If we scratch the surface of the results, we can observe that it detects different aspects of the corpus to classify the docs: for instance it performs better with "GRAIN" category. So I wonder if we can take advantage of this aspect to ensemble this approach with the bag of words to improve further the accuracy (as suggested by a follower of this blog) !
...We will see the results of this conjecture the next post.
As usual: Stay Tuned!!


  1. Very interesting. Here's something that may be related that I have tried to simulate in past musings, but lacked time to pursue. I believe that your linkage of coincident words might make this a potentially practical approach.

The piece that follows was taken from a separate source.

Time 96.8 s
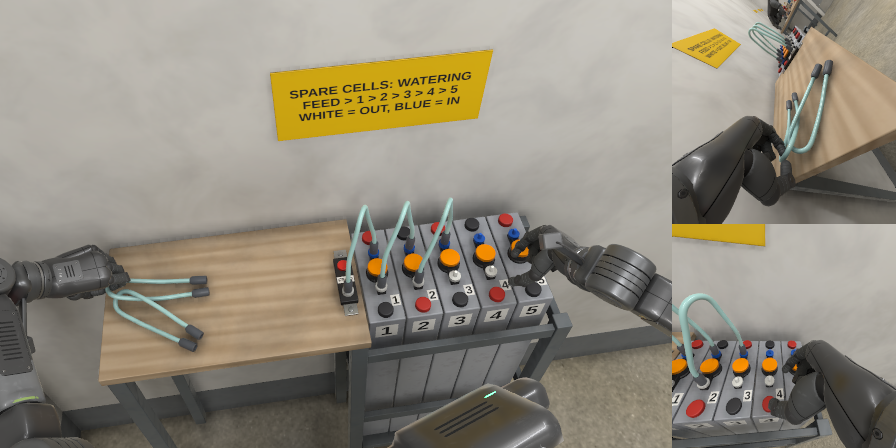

    Base thought is that static semantic ontologies are "trustworthy" and good for finding linked events through the standard triplet construction. The SVG/bag of words/ your new method have the advantage of growth and adaptive performance when new documents are added at a future time. My thought was to be able to use the adaptive properties of the growing linkage structures (ref. your diagrams) with constraint to have these fit into the triplet constructs of an existing ontology. The constraint imposed on the SVG or bag of words is essentially a forced set of "known" vector transforms of the ontolgical past document contents, with new documents added and document vectors with incorporation of new words or now coincident word groups in relation to these "known" constructions. The resulting vector set of documents and weights are now available for insertion into the ontology in automated fashion, rather than human insertion. This lends an adaptive component to otherwise static ontological forms, and steadies the adaptive nature of the SVG-like approach, without denying the discovery of new combinations of words, weighting, vector discovery by document, etc. I haven't looked at this problem for several years at this point, and perhaps there already exists work in this area for adaptive growth of ontologies. I'd be interested in hearing about what is current.

    1. Hi Phyllis,
      thanks for your contribute and sorry for being late in reply you.
      As I wrote in linkedin ( I found out some interesting works as for instance: .
      In this article has been showed a technique based on quite similar to your work called "Latent Dirichlet allocation".
      One of the interesting thing of this paper is the test done on document classification using exactly the same data set I used so far.
      Unfortunately the test has been done only on two categories (while our tests are based on 4 categories) and the results doesn't seem so brilliant.
      Of course it doesn't mean that the technique doesn't work! As we know, doesn't exist a method that fit every kind of data set!
      By the way, the approach could be more useful for indexing and entity extraction tasks.